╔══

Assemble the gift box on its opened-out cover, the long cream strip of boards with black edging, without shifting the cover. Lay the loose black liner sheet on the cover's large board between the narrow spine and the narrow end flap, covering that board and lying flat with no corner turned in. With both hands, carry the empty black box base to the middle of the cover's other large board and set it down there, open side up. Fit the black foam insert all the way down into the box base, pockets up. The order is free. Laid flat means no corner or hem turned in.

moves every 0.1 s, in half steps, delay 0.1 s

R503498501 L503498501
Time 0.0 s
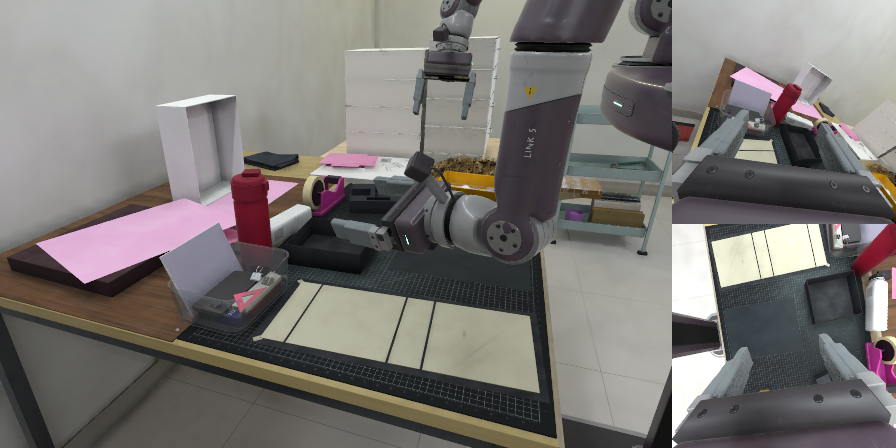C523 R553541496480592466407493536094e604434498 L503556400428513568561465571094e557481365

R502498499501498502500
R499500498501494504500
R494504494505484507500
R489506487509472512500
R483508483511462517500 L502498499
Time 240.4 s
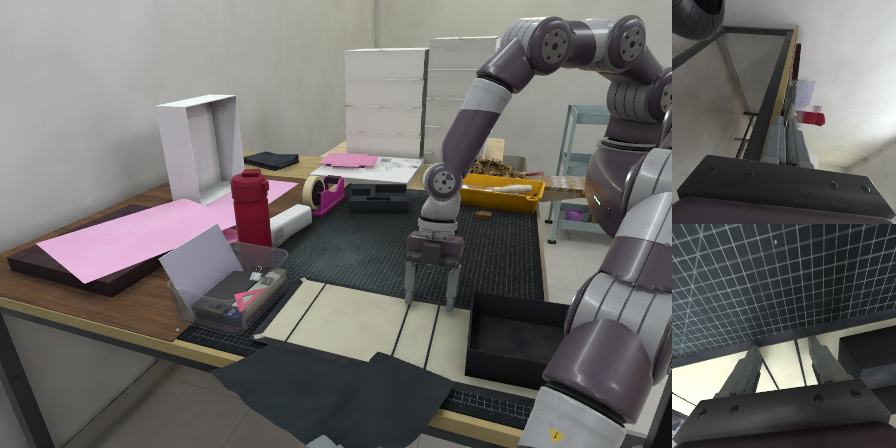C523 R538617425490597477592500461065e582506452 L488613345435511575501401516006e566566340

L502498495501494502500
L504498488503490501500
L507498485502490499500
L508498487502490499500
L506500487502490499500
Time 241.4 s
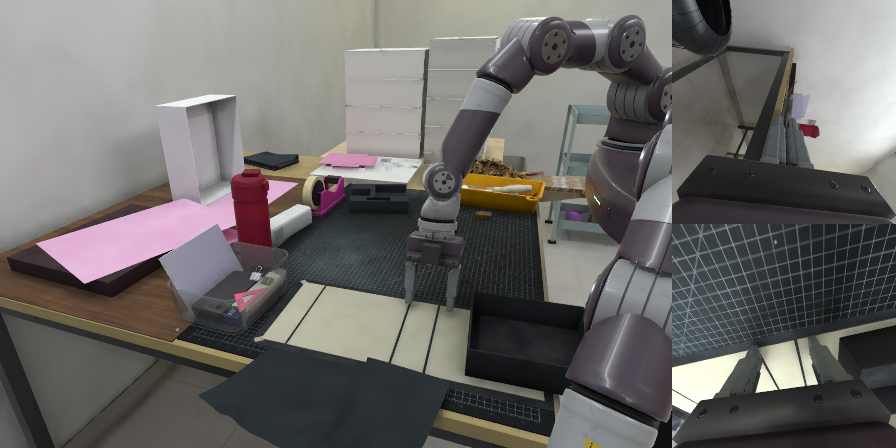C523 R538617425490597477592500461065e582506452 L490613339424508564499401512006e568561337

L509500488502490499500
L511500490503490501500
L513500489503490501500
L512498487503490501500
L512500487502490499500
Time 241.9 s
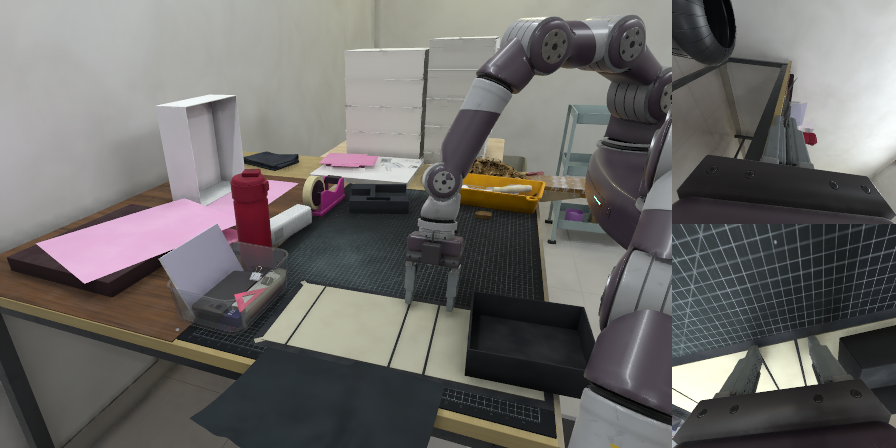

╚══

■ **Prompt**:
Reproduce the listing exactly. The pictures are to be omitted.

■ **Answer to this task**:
Assemble the gift box on its opened-out cover, the long cream strip of boards with black edging, without shifting the cover. Lay the loose black liner sheet on the cover's large board between the narrow spine and the narrow end flap, covering that board and lying flat with no corner turned in. With both hands, carry the empty black box base to the middle of the cover's other large board and set it down there, open side up. Fit the black foam insert all the way down into the box base, pockets up. The order is free. Laid flat means no corner or hem turned in.

moves every 0.1 s, in half steps, delay 0.1 s

R503498501 L503498501
Time 0.0 s
C523 R553541496480592466407493536094e604434498 L503556400428513568561465571094e557481365

R502498499501498502500
R499500498501494504500
R494504494505484507500
R489506487509472512500
R483508483511462517500 L502498499
Time 240.4 s
C523 R538617425490597477592500461065e582506452 L488613345435511575501401516006e566566340

L502498495501494502500
L504498488503490501500
L507498485502490499500
L508498487502490499500
L506500487502490499500
Time 241.4 s
C523 R538617425490597477592500461065e582506452 L490613339424508564499401512006e568561337

L509500488502490499500
L511500490503490501500
L513500489503490501500
L512498487503490501500
L512500487502490499500
Time 241.9 s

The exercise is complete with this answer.